De façon générale, les groupes des niveaux « acquisition » et « appropriation » utilisent majoritairement la théorie pour la restituer et pour l’appliquer. Le groupe « internalisation » (haut degré d’appropriation), quant à lui utilise la théorie à d’autres fins, mais aucunement pour simplement « restituer » et encore moins pour « appliquer le savoir ». En effet, Mya discute la théorie à travers les propos critique qu’elle émet :

« Le fait de regarder l’apprenant non pas comme un « donneur » de bonnes (ou mauvaises) réponses, mais comme un individu en devenir est en soi révolutionnaire. Une perspective qui, selon moi, libère l’élève d’une pression tétanisante qui le garde prisonnier d’un présent oppressant…» (Mya)
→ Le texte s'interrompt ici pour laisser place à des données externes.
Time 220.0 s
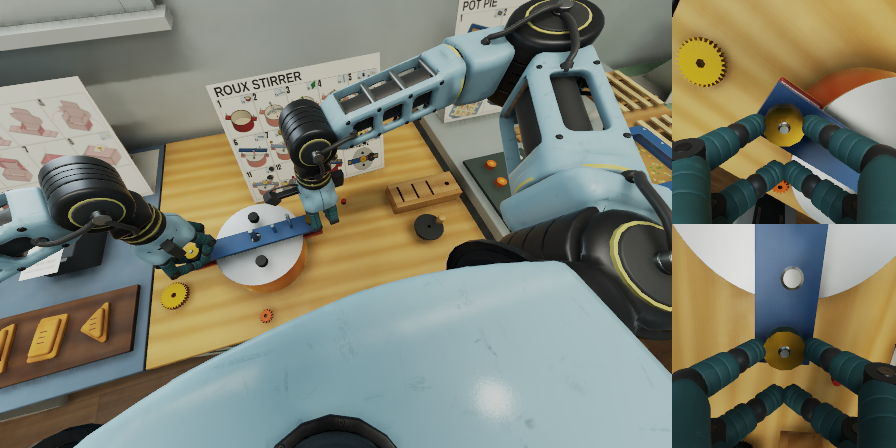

Mais elle ne s’arrête pas là et est capable également de mobiliser la théorie pour comprendre et interpréter des situations professionnelles, du moins pour modifier sa conception sous-jacente du métier, soit pour réguler sa conception du métier (exemple : penser au départ qu’enseigner c’est faire de la transmission et penser à présent qu’enseigner c’est partir des concepts quotidiens des élèves pour les élever vers les concepts scientifiques). C’est également le cas de Sabine (entre appropriation et internalisation du savoir) qui modifie sa conception sous-jacente du métier à partir des nouveaux éléments théoriques qu’elle a intégrés et le mentionne explicitement au début de son texte (« cette formation m’a permis d’avoir un autre regard sur l’enseignement »), puis poursuit son propos en développant la raison de ce changement de vision.

De plus, une nouvelle catégorie d’usage du savoir apparait à travers ces textes : Patty (sans appropriation) qui n’a pas fait mention explicitement du savoir théorique, laisse sous-entendre qu’elle mobilise le concept de métacognition (sans mentionner le terme) et utilise la théorie

pour s’autoévaluer, soit se situer par rapport aux principes théoriques qu’elle traduit :

« Intuitivement, je demande toujours aux élèves de s’organiser face à la tâche, de détecter les pièges ».

(Patty). A ce sujet, ce constat vient corroborer les résultats de Clerc (2019), quant au fait que les étudiants restant dans le registre de l’opinion utilisent généralement les données à leurs portées pour les faire coïncider avec leurs conceptions spontanées, ce qui semble être le cas pour Patty.